Special issue: WOMANART – Women, arts and dictatorship. The cases of Portugal, Brazil and Portuguese Speaking African Countries
This
special issue of Diacrítica will focus on the different strands of analysis developed
within the research project WOMANART – Women, arts and dictatorship. The cases
of Portugal, Brazil and Portuguese Speaking African Countries (funded by FCT, PTDC/ART-OUT/28051/2017).
Coordinated by Ana Gabriela Macedo, the project’s main goal is to make visible the presence of women as
resilient creators of alternative aesthetic canons (literary and artistic),
which actively challenge and unveil the status
quo and hegemonic discourses in those contexts. We aim to reflect on how the dominant
ideology marked the female artistic practices and question which were the forms
of resistance engendered by women in the enunciated geopolitical contexts, by
addressing the following topics: political repression, colonial
war, historical silencing, education, gender politics and feminism, domesticity,
emigration, exile and diaspora. This project is
engaged in a transversal and interartistic dialogue addressing the voices of
women artists who actively challenged censorship, mutism and political repression
from different generations, geographies and artistic practices and discourses, such
as literature, the visual arts, film, documentary, performance and theatre.

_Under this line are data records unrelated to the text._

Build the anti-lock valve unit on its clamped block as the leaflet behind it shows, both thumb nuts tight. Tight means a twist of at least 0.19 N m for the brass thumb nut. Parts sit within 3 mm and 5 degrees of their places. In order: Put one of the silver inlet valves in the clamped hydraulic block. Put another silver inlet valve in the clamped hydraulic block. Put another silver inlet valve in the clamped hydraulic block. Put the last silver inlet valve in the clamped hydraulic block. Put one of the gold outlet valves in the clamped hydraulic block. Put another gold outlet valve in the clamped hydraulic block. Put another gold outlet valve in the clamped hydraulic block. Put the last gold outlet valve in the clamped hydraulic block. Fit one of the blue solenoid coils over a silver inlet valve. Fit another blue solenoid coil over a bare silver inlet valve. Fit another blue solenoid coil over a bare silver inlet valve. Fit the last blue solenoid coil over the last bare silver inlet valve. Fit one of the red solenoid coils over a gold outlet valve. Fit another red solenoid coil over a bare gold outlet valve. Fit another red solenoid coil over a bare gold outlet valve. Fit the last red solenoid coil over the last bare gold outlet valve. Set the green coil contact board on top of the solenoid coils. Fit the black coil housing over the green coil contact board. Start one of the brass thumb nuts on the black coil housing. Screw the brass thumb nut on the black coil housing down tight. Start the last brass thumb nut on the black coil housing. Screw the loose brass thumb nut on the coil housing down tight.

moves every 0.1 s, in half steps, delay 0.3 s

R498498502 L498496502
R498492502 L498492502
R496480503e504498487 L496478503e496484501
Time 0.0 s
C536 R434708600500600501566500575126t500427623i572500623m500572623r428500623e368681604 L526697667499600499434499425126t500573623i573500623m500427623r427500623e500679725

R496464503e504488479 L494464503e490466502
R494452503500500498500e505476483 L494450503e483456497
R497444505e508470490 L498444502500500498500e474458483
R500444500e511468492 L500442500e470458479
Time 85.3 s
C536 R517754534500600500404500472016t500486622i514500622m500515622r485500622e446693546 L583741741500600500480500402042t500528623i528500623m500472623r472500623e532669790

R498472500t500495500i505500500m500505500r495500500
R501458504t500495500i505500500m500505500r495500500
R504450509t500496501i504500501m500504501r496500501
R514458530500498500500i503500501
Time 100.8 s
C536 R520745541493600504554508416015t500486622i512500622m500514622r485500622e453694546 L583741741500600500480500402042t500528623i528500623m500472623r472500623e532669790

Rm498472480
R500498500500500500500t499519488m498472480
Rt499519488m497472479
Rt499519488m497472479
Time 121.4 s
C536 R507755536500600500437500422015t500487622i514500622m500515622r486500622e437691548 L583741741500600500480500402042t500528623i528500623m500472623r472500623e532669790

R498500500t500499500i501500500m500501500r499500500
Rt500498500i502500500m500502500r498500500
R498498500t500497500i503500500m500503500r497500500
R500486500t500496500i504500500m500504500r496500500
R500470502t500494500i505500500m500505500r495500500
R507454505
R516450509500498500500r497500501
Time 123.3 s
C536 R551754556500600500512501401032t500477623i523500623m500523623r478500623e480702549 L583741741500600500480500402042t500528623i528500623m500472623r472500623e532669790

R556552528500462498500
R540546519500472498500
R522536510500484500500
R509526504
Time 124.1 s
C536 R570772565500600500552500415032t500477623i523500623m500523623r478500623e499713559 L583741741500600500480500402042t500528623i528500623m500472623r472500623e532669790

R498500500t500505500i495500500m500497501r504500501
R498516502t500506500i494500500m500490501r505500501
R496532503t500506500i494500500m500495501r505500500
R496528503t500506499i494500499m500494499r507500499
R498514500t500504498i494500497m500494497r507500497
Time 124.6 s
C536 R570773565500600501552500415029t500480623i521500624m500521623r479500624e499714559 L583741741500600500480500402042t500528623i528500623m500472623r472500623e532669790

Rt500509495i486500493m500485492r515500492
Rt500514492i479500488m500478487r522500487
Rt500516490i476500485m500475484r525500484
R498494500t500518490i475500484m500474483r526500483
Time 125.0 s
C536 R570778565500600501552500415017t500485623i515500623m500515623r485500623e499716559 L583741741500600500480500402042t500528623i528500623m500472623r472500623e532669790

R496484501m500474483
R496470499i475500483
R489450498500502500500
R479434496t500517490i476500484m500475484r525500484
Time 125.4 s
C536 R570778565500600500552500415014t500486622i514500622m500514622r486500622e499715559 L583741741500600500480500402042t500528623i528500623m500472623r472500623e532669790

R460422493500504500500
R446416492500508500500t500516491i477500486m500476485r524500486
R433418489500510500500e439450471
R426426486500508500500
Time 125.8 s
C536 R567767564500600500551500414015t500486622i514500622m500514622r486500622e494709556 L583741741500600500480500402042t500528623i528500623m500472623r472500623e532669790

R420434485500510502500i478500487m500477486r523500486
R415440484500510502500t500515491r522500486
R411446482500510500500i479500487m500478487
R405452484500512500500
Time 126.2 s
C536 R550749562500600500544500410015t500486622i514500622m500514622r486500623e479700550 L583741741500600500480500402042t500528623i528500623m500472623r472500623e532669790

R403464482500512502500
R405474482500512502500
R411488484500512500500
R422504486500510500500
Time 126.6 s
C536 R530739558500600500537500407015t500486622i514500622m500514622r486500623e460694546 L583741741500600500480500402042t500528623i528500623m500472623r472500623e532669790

We invite scholars and researchers to
submit papers addressing (amongst others) the following issues and
problematics:
-What
were the spaces, creative or otherwise, women were ascribed to in the context of repression and censorship?
- Can we speak of feminism in the arts in the
context of dictatorships?
- How did these regimes and their
ideological and aesthetic premises frame the relationship of women artists with
ideas of modernity and the avant-garde?
- What
was the standpoint of women’s struggle in the larger context of the resistance
to dictatorships?
- What
type of networks and collective forms of resistance did women create between
different geographical contexts and did they result in their effective
empowerment?
- How are artists, writers, performers and
directors working and creating today in the contemporary world, while
retrospectively looking at our dictatorial and colonial past through a feminist
or gender lens?
NB: This issue of Diacrítica will also
feature essays by invitation. Therefore, the organizing committee will select a
limited number of essays received through the open call.